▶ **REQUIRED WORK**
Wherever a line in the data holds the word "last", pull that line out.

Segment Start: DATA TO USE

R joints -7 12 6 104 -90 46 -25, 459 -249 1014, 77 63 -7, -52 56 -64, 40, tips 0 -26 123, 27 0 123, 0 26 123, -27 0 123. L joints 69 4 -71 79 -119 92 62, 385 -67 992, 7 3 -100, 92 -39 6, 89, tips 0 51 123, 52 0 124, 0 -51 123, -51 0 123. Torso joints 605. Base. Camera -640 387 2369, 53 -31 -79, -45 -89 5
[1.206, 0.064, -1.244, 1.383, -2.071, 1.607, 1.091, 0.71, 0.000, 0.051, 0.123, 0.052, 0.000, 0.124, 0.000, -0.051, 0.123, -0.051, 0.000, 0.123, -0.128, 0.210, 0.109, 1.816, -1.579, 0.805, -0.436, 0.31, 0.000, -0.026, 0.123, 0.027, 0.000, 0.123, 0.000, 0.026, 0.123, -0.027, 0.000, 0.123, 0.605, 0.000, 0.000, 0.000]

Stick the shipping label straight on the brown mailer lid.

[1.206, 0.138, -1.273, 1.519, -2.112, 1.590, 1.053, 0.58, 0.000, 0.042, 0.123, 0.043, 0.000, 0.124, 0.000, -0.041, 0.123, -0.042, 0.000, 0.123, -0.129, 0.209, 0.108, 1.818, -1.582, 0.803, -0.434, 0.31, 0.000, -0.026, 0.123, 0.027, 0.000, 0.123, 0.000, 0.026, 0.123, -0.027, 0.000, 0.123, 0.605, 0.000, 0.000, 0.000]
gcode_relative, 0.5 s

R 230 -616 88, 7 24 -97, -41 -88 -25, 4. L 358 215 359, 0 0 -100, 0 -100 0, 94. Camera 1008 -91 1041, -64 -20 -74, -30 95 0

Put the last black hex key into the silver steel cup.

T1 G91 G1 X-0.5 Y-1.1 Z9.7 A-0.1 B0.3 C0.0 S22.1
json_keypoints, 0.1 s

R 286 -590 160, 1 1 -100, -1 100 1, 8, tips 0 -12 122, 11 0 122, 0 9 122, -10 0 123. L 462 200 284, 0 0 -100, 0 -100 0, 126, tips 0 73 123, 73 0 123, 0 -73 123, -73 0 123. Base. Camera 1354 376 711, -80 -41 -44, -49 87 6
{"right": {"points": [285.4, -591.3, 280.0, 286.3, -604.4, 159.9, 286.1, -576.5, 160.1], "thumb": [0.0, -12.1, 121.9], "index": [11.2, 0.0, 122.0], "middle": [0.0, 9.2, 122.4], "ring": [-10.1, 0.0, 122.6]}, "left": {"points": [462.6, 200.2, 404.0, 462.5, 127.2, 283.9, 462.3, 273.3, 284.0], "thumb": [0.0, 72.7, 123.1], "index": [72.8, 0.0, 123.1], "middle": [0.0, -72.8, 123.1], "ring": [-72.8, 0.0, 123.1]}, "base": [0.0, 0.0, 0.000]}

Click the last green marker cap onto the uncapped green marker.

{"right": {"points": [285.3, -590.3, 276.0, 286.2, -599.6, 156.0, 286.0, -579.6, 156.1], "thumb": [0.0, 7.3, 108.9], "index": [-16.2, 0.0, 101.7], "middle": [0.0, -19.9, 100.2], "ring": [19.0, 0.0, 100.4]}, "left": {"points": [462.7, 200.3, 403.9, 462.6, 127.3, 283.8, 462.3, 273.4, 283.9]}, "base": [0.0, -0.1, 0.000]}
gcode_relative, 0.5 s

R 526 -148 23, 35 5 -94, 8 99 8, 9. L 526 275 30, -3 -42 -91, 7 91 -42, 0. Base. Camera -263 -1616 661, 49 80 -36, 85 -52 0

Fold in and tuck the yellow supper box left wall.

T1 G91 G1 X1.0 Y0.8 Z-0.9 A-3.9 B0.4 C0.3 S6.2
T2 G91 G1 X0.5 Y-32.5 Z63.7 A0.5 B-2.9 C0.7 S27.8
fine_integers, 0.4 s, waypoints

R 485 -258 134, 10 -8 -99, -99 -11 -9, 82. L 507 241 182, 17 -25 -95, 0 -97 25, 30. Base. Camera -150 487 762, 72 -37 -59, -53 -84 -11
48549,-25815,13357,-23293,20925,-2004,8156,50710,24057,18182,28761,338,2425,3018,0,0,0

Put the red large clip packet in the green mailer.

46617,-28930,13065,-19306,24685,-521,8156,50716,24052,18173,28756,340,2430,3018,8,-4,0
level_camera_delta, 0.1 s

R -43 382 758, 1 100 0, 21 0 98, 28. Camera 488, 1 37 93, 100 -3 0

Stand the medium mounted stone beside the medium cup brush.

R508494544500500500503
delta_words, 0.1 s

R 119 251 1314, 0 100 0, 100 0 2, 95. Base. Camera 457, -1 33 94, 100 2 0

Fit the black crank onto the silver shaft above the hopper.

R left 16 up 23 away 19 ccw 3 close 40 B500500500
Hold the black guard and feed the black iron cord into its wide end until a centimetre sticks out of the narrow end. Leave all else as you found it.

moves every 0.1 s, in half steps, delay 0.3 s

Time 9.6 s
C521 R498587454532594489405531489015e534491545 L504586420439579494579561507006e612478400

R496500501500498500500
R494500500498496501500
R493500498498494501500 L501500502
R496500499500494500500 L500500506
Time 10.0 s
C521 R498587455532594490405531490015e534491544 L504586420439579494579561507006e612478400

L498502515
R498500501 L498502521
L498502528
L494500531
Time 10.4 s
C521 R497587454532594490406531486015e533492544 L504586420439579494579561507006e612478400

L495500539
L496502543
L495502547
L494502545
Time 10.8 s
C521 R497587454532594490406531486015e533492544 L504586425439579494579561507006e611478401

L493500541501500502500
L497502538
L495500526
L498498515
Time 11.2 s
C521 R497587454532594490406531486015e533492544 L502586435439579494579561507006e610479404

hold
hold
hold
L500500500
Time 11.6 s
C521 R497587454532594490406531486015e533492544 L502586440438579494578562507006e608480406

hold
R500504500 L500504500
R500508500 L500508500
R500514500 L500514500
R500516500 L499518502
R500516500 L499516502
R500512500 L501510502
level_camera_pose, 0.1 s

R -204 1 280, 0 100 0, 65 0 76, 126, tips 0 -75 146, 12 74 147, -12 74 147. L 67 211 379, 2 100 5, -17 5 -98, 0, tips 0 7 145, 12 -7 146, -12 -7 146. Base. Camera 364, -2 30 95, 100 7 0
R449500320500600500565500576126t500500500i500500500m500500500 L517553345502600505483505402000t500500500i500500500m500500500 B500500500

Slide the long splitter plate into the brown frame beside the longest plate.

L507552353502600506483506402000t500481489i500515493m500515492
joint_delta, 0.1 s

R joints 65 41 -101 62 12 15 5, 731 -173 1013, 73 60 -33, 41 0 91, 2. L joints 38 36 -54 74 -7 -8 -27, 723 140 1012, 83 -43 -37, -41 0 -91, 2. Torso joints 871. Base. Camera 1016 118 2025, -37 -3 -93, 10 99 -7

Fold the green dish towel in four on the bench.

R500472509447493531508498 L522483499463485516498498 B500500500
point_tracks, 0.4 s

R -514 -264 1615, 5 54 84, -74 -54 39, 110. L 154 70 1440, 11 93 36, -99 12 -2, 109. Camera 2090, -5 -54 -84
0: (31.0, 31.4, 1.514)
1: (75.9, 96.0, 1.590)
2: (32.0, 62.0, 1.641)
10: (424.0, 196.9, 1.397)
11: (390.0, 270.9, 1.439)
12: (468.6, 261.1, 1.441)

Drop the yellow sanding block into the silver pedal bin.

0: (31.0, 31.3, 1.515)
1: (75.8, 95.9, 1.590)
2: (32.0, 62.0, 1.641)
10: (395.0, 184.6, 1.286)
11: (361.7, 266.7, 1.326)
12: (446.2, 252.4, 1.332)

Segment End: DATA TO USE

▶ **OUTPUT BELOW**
Put the last black hex key into the silver steel cup.
Click the last green marker cap onto the uncapped green marker.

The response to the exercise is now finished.